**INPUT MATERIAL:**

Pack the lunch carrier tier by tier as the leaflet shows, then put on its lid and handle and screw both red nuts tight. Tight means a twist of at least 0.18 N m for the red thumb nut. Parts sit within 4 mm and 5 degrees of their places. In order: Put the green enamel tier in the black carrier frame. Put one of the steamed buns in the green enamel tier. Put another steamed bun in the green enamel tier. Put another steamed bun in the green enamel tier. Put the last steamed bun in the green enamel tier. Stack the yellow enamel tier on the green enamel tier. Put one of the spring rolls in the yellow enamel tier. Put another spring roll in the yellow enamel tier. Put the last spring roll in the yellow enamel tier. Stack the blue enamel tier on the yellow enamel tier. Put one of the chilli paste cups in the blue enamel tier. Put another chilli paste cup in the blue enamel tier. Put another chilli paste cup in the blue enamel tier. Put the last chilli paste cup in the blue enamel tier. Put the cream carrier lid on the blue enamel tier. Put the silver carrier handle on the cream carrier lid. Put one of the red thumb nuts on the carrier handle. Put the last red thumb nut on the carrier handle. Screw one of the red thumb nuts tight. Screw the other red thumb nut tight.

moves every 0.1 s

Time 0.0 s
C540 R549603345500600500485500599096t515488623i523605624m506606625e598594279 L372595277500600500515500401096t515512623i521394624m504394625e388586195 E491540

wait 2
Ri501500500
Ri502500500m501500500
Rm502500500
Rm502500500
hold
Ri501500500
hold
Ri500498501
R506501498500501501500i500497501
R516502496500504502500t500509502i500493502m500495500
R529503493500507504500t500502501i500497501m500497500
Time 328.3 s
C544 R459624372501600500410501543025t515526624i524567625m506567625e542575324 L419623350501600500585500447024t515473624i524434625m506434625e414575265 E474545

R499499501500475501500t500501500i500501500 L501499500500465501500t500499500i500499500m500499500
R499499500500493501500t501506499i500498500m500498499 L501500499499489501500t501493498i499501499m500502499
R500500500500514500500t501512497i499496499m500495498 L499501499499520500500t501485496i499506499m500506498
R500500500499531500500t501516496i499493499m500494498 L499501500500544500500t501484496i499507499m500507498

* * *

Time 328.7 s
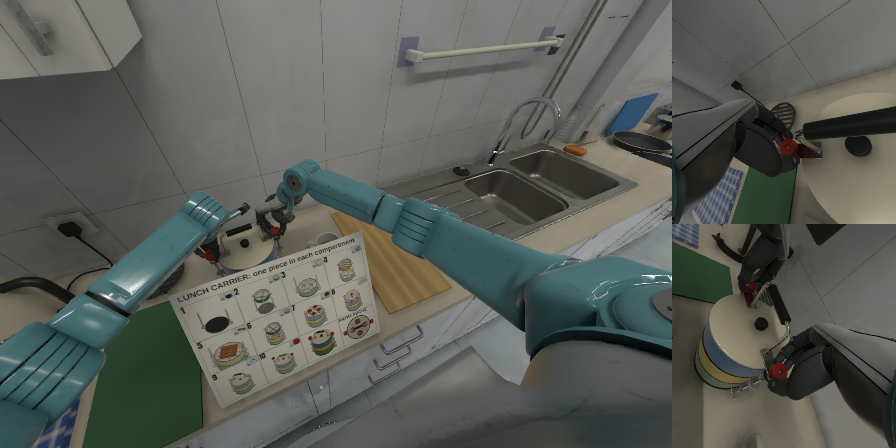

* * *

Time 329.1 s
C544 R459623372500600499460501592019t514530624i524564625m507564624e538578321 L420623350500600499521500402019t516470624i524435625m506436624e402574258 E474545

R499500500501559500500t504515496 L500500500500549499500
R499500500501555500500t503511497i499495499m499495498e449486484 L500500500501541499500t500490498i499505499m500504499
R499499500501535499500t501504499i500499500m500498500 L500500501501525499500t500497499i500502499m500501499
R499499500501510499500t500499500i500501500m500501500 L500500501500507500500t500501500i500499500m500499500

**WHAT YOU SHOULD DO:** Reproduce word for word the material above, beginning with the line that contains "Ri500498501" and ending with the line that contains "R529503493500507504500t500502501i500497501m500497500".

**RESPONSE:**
Ri500498501
R506501498500501501500i500497501
R516502496500504502500t500509502i500493502m500495500
R529503493500507504500t500502501i500497501m500497500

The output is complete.